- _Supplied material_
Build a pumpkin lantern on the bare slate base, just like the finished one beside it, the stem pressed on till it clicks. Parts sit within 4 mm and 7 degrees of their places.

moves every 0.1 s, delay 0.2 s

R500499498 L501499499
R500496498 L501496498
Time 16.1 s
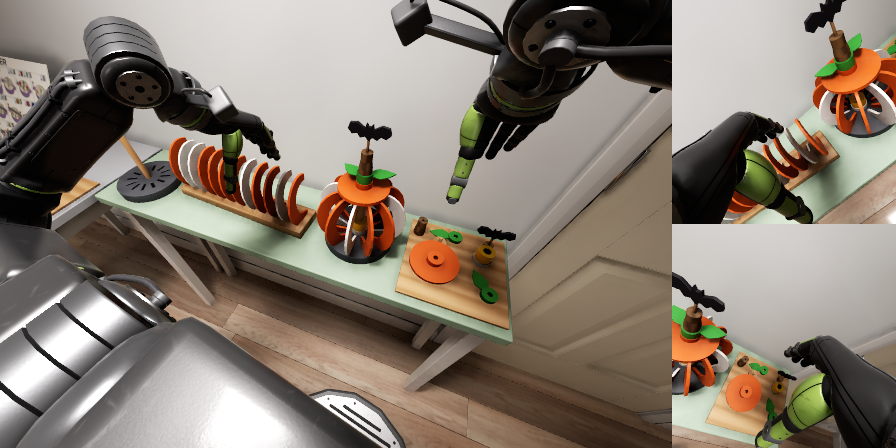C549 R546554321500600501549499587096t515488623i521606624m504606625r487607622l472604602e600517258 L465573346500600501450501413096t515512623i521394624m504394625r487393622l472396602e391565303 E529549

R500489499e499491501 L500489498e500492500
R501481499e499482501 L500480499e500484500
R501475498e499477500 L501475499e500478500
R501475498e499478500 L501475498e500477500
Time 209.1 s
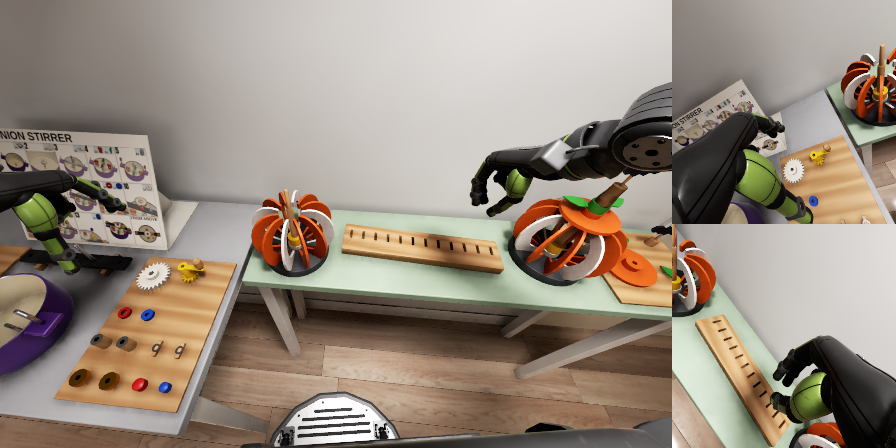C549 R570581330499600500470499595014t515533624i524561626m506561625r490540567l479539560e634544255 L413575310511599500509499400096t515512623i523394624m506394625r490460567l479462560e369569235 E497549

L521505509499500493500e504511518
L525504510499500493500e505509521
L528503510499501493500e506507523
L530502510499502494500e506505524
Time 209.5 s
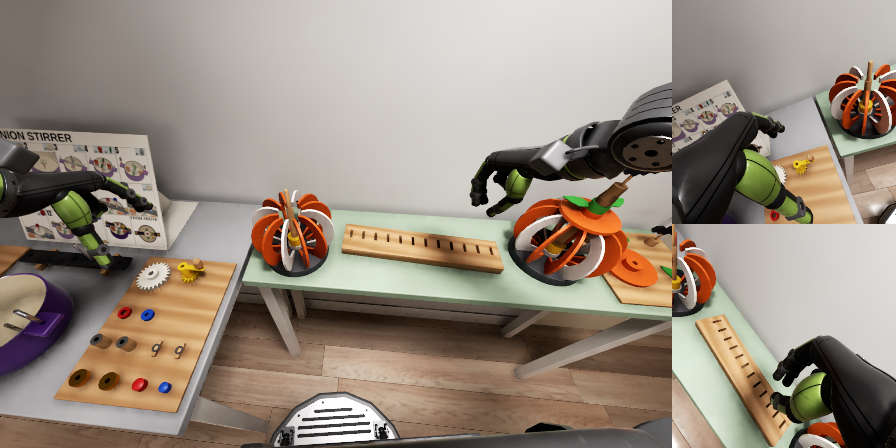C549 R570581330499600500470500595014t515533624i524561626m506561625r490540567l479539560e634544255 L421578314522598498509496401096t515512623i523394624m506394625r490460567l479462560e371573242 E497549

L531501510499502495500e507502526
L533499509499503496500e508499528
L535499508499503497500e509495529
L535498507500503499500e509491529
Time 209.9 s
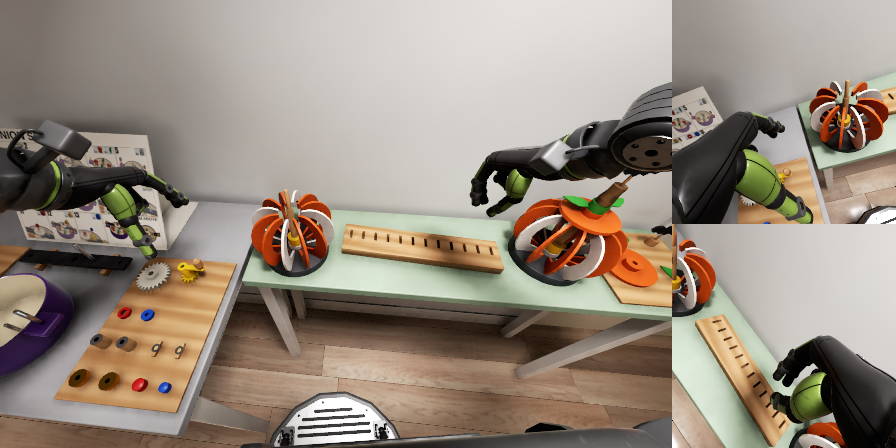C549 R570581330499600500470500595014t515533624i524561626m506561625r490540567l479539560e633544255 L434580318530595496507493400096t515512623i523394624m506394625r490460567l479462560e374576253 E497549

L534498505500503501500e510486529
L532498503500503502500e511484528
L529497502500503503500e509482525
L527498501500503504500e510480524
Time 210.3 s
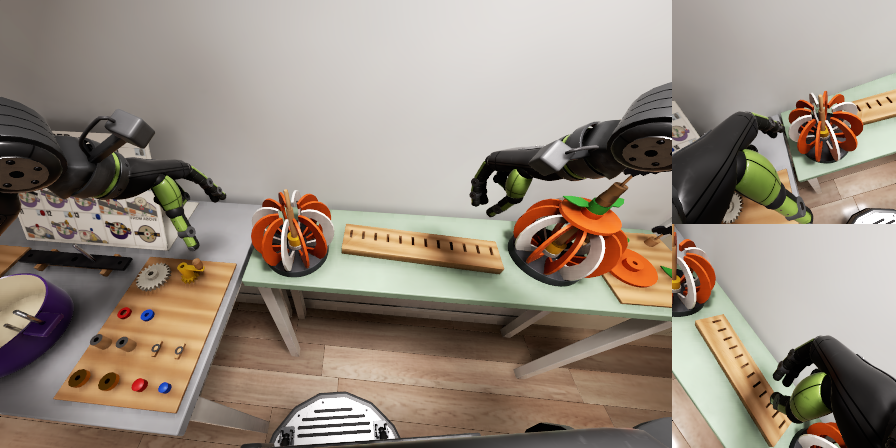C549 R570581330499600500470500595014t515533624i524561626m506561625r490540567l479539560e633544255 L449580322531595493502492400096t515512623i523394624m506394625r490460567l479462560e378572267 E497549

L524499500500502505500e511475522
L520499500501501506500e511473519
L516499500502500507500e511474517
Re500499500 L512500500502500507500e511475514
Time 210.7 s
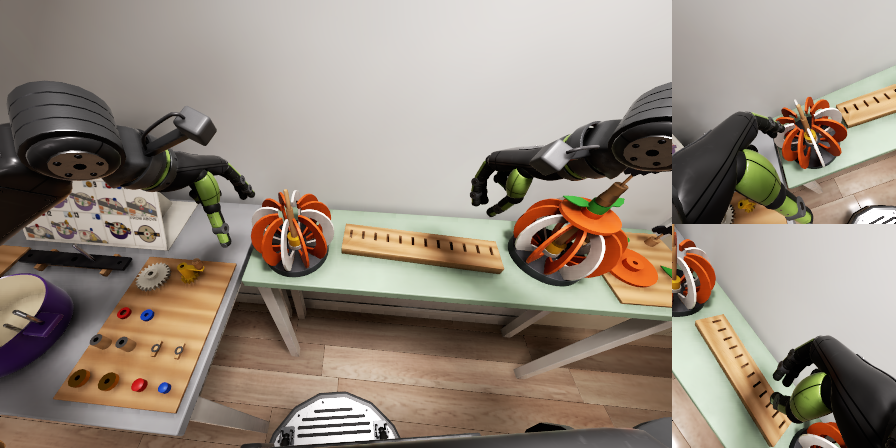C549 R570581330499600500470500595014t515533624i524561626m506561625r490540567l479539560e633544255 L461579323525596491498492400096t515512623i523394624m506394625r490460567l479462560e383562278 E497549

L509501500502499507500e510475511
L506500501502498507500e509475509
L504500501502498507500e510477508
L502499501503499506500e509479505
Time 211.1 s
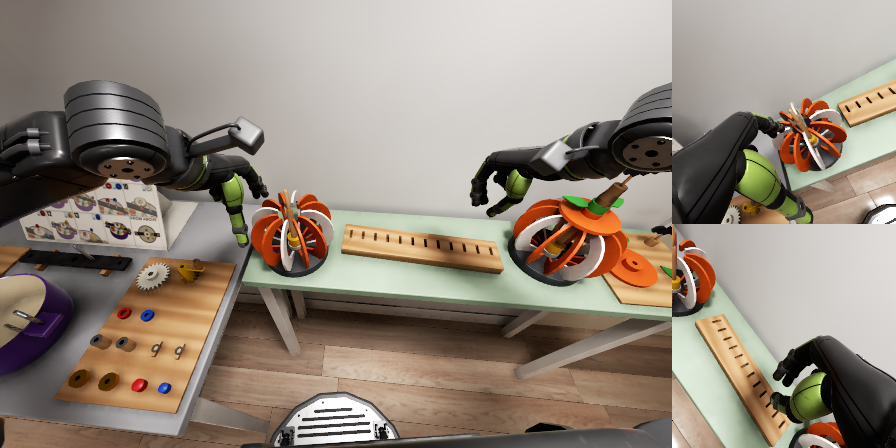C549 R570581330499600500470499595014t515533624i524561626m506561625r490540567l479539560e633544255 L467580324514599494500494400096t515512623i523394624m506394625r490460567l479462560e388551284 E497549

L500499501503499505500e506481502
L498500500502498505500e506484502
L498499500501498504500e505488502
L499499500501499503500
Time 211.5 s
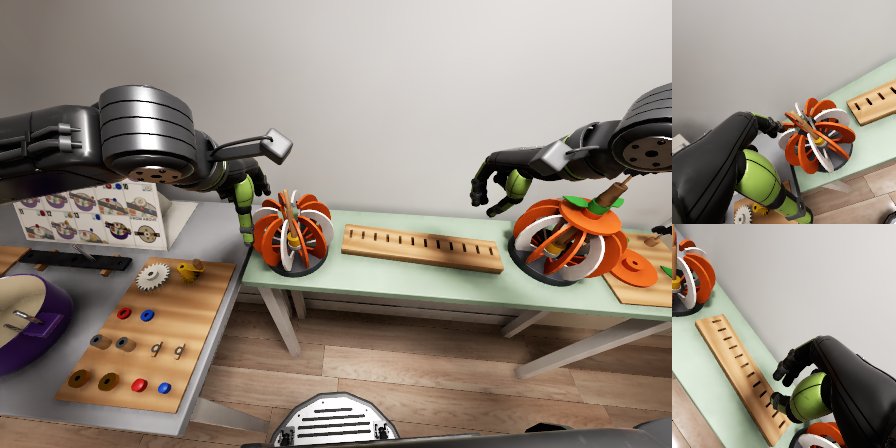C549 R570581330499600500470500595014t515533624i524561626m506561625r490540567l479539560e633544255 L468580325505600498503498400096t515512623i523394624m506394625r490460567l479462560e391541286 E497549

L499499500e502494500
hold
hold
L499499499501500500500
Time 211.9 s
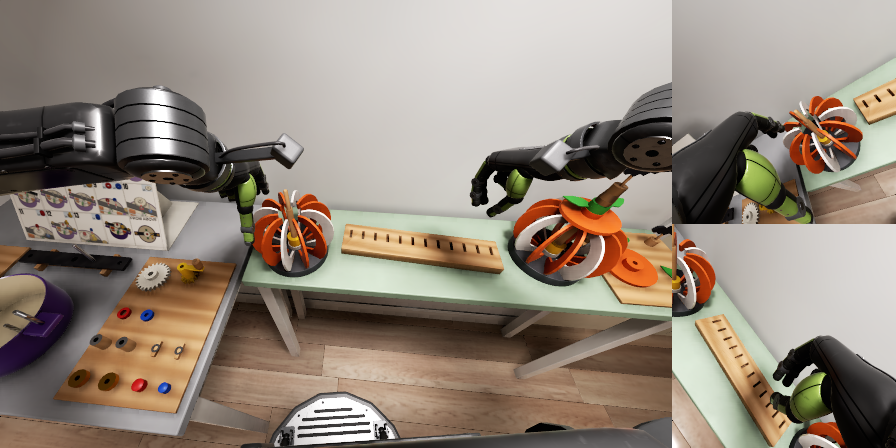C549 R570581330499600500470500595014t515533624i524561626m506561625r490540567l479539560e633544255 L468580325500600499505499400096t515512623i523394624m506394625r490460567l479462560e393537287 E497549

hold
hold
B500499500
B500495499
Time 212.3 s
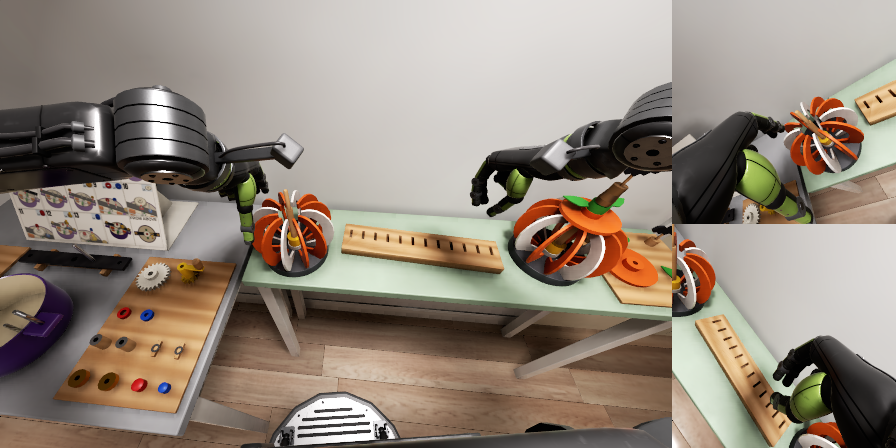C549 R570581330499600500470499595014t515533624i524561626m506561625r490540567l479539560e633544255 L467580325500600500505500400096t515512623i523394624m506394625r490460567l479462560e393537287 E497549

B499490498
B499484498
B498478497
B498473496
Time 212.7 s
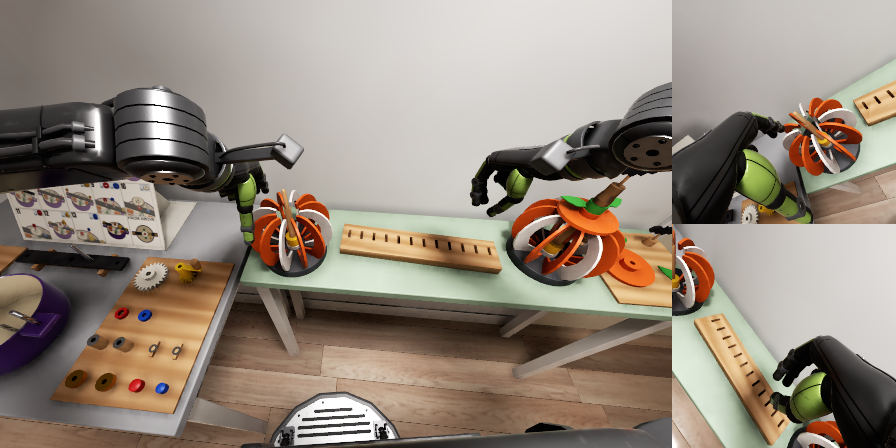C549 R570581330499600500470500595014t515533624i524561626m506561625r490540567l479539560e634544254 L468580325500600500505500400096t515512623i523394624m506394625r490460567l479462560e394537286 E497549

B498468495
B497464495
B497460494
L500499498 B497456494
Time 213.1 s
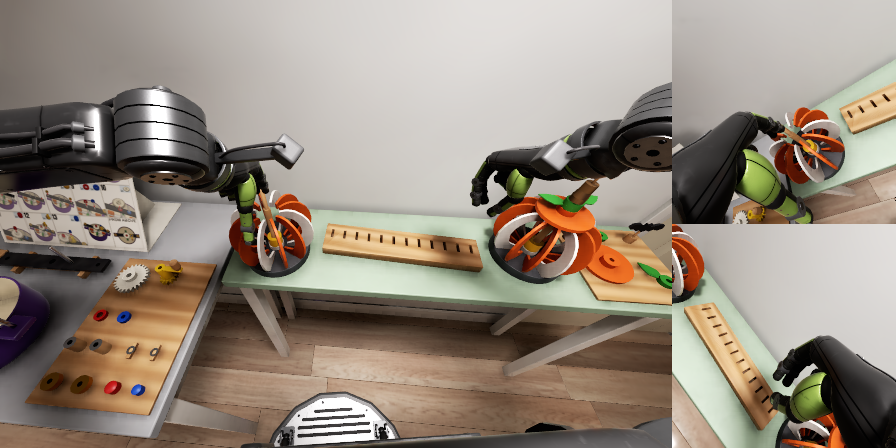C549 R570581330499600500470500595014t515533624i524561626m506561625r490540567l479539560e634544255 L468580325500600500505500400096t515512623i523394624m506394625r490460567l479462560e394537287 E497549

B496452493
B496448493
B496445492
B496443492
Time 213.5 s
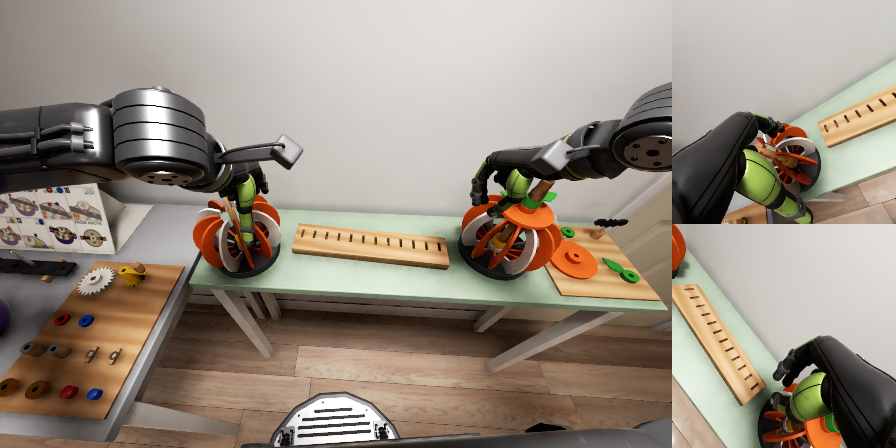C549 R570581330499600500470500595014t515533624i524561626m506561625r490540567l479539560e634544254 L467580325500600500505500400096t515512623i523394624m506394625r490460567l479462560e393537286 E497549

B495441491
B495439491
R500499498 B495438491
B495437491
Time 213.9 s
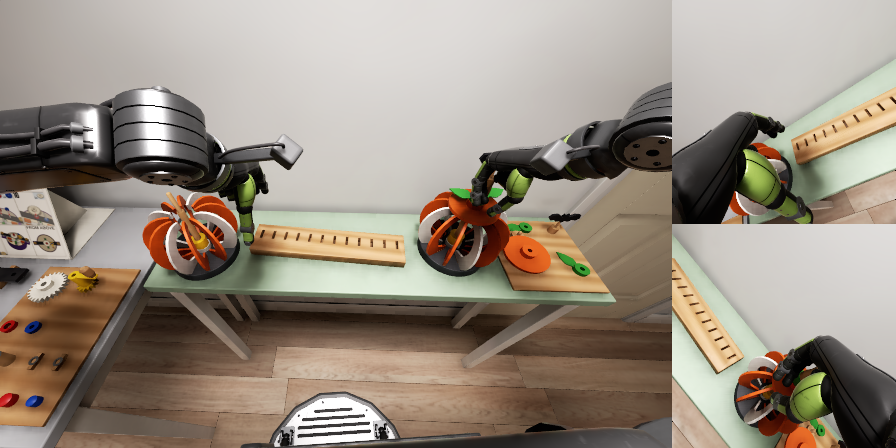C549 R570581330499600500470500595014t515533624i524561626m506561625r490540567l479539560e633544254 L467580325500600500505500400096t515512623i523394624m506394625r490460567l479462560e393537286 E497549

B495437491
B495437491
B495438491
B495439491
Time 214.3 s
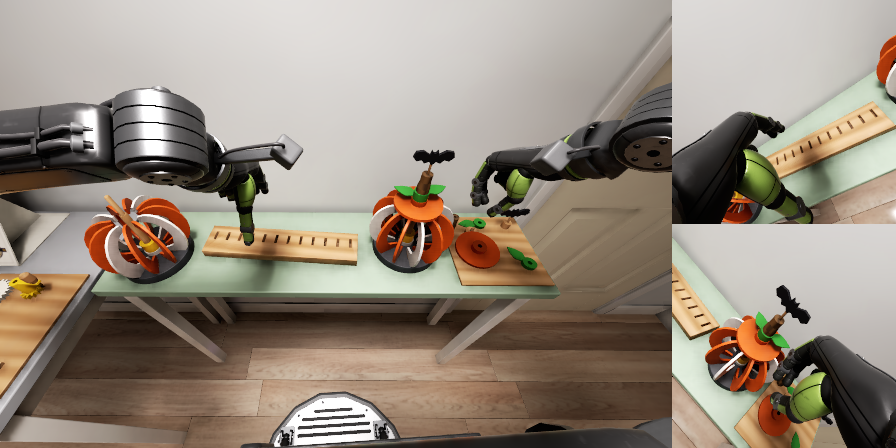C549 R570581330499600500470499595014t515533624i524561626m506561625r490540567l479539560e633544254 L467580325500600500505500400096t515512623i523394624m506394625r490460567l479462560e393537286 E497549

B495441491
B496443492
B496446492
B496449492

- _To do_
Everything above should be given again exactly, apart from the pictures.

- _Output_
Build a pumpkin lantern on the bare slate base, just like the finished one beside it, the stem pressed on till it clicks. Parts sit within 4 mm and 7 degrees of their places.

moves every 0.1 s, delay 0.2 s

R500499498 L501499499
R500496498 L501496498
Time 16.1 s
C549 R546554321500600501549499587096t515488623i521606624m504606625r487607622l472604602e600517258 L465573346500600501450501413096t515512623i521394624m504394625r487393622l472396602e391565303 E529549

R500489499e499491501 L500489498e500492500
R501481499e499482501 L500480499e500484500
R501475498e499477500 L501475499e500478500
R501475498e499478500 L501475498e500477500
Time 209.1 s
C549 R570581330499600500470499595014t515533624i524561626m506561625r490540567l479539560e634544255 L413575310511599500509499400096t515512623i523394624m506394625r490460567l479462560e369569235 E497549

L521505509499500493500e504511518
L525504510499500493500e505509521
L528503510499501493500e506507523
L530502510499502494500e506505524
Time 209.5 s
C549 R570581330499600500470500595014t515533624i524561626m506561625r490540567l479539560e634544255 L421578314522598498509496401096t515512623i523394624m506394625r490460567l479462560e371573242 E497549

L531501510499502495500e507502526
L533499509499503496500e508499528
L535499508499503497500e509495529
L535498507500503499500e509491529
Time 209.9 s
C549 R570581330499600500470500595014t515533624i524561626m506561625r490540567l479539560e633544255 L434580318530595496507493400096t515512623i523394624m506394625r490460567l479462560e374576253 E497549

L534498505500503501500e510486529
L532498503500503502500e511484528
L529497502500503503500e509482525
L527498501500503504500e510480524
Time 210.3 s
C549 R570581330499600500470500595014t515533624i524561626m506561625r490540567l479539560e633544255 L449580322531595493502492400096t515512623i523394624m506394625r490460567l479462560e378572267 E497549

L524499500500502505500e511475522
L520499500501501506500e511473519
L516499500502500507500e511474517
Re500499500 L512500500502500507500e511475514
Time 210.7 s
C549 R570581330499600500470500595014t515533624i524561626m506561625r490540567l479539560e633544255 L461579323525596491498492400096t515512623i523394624m506394625r490460567l479462560e383562278 E497549

L509501500502499507500e510475511
L506500501502498507500e509475509
L504500501502498507500e510477508
L502499501503499506500e509479505
Time 211.1 s
C549 R570581330499600500470499595014t515533624i524561626m506561625r490540567l479539560e633544255 L467580324514599494500494400096t515512623i523394624m506394625r490460567l479462560e388551284 E497549

L500499501503499505500e506481502
L498500500502498505500e506484502
L498499500501498504500e505488502
L499499500501499503500
Time 211.5 s
C549 R570581330499600500470500595014t515533624i524561626m506561625r490540567l479539560e633544255 L468580325505600498503498400096t515512623i523394624m506394625r490460567l479462560e391541286 E497549

L499499500e502494500
hold
hold
L499499499501500500500
Time 211.9 s
C549 R570581330499600500470500595014t515533624i524561626m506561625r490540567l479539560e633544255 L468580325500600499505499400096t515512623i523394624m506394625r490460567l479462560e393537287 E497549

hold
hold
B500499500
B500495499
Time 212.3 s
C549 R570581330499600500470499595014t515533624i524561626m506561625r490540567l479539560e633544255 L467580325500600500505500400096t515512623i523394624m506394625r490460567l479462560e393537287 E497549

B499490498
B499484498
B498478497
B498473496
Time 212.7 s
C549 R570581330499600500470500595014t515533624i524561626m506561625r490540567l479539560e634544254 L468580325500600500505500400096t515512623i523394624m506394625r490460567l479462560e394537286 E497549

B498468495
B497464495
B497460494
L500499498 B497456494
Time 213.1 s
C549 R570581330499600500470500595014t515533624i524561626m506561625r490540567l479539560e634544255 L468580325500600500505500400096t515512623i523394624m506394625r490460567l479462560e394537287 E497549

B496452493
B496448493
B496445492
B496443492
Time 213.5 s
C549 R570581330499600500470500595014t515533624i524561626m506561625r490540567l479539560e634544254 L467580325500600500505500400096t515512623i523394624m506394625r490460567l479462560e393537286 E497549

B495441491
B495439491
R500499498 B495438491
B495437491
Time 213.9 s
C549 R570581330499600500470500595014t515533624i524561626m506561625r490540567l479539560e633544254 L467580325500600500505500400096t515512623i523394624m506394625r490460567l479462560e393537286 E497549

B495437491
B495437491
B495438491
B495439491
Time 214.3 s
C549 R570581330499600500470499595014t515533624i524561626m506561625r490540567l479539560e633544254 L467580325500600500505500400096t515512623i523394624m506394625r490460567l479462560e393537286 E497549

B495441491
B496443492
B496446492
B496449492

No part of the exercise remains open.